From GUIs to Genies: The UX Challenge of Chat-Based AI

“Writing is easy. All you do is stare at a blank sheet of paper until drops of blood form on your forehead.” -Gene Fowler

“I’m not sure what to do with my hands.” -Ricky Bobby, Talladega Nights

Since the release of ChatGPT in November 2022, public awareness, capability, and hype around Large Language Models (LLMs) has grown exponentially. Google rushed to catch up, and a marketing race began. Early adopters have witnessed a daily flood of new capabilities, tools, and assistants. Media predictions oscillate between AI bringing about utopia with universal basic income or destroying humanity by turning us into paperclips, all while claiming mass adoption is perpetually a few quarters away.

Yet in reality, adoption has been sluggish. I believe LLMs suffer from infinite product scope creep and fundamental UI challenges that ask us to make a great leap: from being tool users to becoming shamans who speak reality into being. While LLMs represent a powerful new paradigm, their chat interfaces create significant barriers by breaking fundamental UX patterns most users rely on. Nevertheless, the benefits and possibilities for improved accessibility shouldn’t be overlooked.

Natural Language Is Not the Natural Way to Use Tools

Most modern computers and smartphones rely on Graphical User Interfaces (GUIs) that provide familiar models tracing back to analog tools and spaces: the darkroom, light table, typewriter, drafting table, mixing desk, and cutting room floor. These provide mental models that ease adoption of virtual abstractions from the physical world. The affordances of GUIs are constrained and interactions predictable—a button has a clear purpose (if well-designed) and clicking it produces the same result every time.

The LLM chat window initially resembles a command line: powerful for those who know the patterns and language, but a cold start for those facing it without training or guidance. Unlike the command line, however, the LLM prompt is entirely open-ended with no set commands, clear instructions, signifiers, or constraints. Unknown to first-time users, the system rewards verbose “natural language” and detailed instructions.

Some argue that nothing is more natural than the chat window—it’s just like texting with friends. But this isn’t how we naturally interact with tools. Unless you’ve been trained as a shaman, speaking things into existence doesn’t come naturally.

“A user interface is like a joke. If you have to explain it, it’s not that good.” -Martin LeBlanc

The Everything Affordance Problem

The blank page, blinking cursor, and empty canvas have frozen creators in fear, leaving them uncertain where to start without prompts or inspiration. This metaphor applies perfectly to LLM chat interfaces. Whether it’s “Ask Gemini,” “How can Claude help you?” or “What can I help you with?” the effect is the same as the blank page. “I’m not sure, how can you help me?” “Ask you what?”

LLMs are like standing before a genie, trying to determine what you want and how to phrase a wish without poor phrasing backfiring. No choices are presented—no dropdowns, no options—only the chat window, the “infinity affordance” before which most users feel overwhelmed or resort to asking for cat poems.

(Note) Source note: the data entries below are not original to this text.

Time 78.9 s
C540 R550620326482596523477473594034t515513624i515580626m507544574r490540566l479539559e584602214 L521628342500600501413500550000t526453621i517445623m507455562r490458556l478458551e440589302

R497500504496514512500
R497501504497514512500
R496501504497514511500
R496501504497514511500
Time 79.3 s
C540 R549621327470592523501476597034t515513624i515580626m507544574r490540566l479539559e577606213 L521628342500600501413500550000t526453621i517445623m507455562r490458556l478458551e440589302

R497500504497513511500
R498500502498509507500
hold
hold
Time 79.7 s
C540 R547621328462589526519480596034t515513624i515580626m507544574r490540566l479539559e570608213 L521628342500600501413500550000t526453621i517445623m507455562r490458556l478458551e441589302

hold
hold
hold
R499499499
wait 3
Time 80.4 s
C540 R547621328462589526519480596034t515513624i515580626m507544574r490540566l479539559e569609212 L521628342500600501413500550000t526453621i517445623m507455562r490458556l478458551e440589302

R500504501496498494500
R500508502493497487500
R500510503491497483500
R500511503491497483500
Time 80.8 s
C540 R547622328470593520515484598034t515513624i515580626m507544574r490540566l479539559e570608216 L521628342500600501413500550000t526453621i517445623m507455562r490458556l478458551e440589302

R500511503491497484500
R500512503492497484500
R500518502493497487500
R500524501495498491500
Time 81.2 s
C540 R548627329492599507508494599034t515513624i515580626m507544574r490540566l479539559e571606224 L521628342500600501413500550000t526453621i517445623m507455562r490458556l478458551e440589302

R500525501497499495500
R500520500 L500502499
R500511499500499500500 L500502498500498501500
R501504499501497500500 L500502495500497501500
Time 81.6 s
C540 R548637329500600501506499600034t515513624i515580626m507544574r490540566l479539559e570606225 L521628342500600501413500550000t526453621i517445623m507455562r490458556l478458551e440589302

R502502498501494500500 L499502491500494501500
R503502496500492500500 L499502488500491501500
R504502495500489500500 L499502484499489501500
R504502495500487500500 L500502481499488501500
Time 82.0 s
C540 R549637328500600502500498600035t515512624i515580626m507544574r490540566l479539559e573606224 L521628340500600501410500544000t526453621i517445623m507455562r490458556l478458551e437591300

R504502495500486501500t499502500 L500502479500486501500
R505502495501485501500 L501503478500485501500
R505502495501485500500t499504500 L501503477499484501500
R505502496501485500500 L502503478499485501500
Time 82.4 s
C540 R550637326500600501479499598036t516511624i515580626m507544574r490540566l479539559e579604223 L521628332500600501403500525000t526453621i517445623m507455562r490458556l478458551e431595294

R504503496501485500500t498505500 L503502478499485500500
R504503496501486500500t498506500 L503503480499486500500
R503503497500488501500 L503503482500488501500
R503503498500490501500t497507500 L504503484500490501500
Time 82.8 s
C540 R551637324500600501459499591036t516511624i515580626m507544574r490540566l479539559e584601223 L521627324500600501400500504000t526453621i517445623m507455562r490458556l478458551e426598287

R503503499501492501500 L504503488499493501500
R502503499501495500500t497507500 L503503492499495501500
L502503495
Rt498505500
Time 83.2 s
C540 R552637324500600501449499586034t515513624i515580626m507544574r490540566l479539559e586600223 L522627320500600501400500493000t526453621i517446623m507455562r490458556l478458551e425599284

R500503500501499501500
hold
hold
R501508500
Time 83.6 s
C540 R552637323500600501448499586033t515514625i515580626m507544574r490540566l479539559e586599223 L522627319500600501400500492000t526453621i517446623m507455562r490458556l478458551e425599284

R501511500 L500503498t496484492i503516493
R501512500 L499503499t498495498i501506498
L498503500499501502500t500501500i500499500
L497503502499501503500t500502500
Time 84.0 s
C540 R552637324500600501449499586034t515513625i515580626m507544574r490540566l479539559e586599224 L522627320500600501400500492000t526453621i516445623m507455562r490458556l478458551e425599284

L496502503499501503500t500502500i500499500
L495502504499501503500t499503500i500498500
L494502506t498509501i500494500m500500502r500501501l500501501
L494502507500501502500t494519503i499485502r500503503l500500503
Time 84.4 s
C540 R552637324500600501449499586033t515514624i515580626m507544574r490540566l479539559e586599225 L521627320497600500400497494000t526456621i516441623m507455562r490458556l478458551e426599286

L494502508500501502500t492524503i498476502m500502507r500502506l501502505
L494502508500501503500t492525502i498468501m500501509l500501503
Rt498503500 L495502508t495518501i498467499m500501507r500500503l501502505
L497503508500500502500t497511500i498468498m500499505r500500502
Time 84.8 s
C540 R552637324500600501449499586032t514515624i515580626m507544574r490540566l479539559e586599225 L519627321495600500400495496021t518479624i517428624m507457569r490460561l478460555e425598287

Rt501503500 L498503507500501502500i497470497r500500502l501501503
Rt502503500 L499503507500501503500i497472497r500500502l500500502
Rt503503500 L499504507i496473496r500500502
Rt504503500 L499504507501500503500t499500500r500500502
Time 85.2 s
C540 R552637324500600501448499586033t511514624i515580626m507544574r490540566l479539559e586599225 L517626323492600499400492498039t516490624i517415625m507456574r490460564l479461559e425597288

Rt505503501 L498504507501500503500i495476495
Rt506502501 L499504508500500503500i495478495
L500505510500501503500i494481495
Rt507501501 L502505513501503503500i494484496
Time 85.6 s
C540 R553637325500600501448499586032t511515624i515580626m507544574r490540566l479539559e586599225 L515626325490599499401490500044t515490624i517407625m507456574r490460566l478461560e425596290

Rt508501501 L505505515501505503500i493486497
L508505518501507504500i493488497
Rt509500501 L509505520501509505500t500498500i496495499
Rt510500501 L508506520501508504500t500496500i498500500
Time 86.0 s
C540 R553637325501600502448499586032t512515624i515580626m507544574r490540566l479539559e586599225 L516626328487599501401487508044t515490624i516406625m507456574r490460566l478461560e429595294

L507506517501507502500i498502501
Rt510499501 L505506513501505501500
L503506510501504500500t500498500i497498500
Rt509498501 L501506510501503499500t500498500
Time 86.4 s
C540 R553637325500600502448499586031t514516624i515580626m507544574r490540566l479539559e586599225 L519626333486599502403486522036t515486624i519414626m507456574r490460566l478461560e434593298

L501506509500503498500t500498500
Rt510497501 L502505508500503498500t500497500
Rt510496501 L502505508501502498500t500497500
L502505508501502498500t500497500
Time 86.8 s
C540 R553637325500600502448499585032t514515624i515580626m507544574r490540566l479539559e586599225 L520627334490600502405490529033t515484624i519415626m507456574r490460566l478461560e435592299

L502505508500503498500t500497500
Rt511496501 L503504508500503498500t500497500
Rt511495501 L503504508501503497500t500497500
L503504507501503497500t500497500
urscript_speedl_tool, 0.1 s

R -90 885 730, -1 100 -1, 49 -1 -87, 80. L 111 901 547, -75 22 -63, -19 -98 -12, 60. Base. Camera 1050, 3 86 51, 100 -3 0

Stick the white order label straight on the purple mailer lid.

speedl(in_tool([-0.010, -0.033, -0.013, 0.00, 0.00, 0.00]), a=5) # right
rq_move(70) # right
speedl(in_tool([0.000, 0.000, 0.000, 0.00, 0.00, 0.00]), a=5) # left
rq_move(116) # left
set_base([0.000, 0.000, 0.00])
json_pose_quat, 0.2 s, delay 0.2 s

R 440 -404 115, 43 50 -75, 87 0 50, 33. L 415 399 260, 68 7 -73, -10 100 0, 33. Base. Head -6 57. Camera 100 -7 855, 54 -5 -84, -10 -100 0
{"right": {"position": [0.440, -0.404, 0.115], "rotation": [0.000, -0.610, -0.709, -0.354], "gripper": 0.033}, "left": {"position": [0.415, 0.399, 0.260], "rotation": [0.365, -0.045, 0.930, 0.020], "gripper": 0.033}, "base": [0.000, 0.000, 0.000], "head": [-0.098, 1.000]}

Staring at a command line stripped of familiar tools, heuristics, and patterns creates a high cognitive load as users struggle to determine their next action. This recalls the feeling known to many parents and managers: it’s often easier to do something yourself than verbally explain it to others. Caring little about the AI’s development, many abandon the interaction entirely.

Most of us don’t verbalize our work or play as we go about our day. Another benefit of GUIs is consistency—press a button, and the same action occurs each time. With LLMs, you might get variant outputs when asking the same question. To achieve quality and consistency, users must learn optimal prompting methods and patterns.

If I move a pencil across paper, I know what will happen based on physical experience. If I use a digital illustration tool’s pencil function, it’s programmed to provide consistent results. But when I ask an LLM to perform an action, the outcome isn’t consistent—it may be close to what I expected, or it may be a statistical anomaly, a “hallucination,” different each time I ask. Imagine clicking a pencil tool that sometimes draws a line as expected and other times produces rainbow squiggles. You probably wouldn’t return to such an unpredictable tool.

I acknowledge that this statistical flexibility enables LLMs to generate human-like creative outputs in writing and images, but without control or a “hands-on” feeling, most first-time users struggle to see it as useful.

Looking Forward

Amazing LLM applications are being discovered daily, and I have no doubt this technology will bring changes even faster than the PC, internet, and smartphone revolutions before it. Yet currently, many applications focus on task automation or simulating lower-value human creativity.

AI and LLMs need products built with interfaces users understand. What form should those take? Can we translate unpredictable LLM outputs into structured UIs? Will we train AI to present real-time interfaces based on context but rooted in familiar design models?

One day, our children may use direct brain-to-device interfaces or subvocalized prompts to shape reality—or perhaps AGI will anticipate all our desires because humans aren’t that complicated after all. But for the next few years, I believe we need buttons, dropdowns, tooltips, and single-action affordances that unlock our creative potential.

At least until we’re turned into paperclips.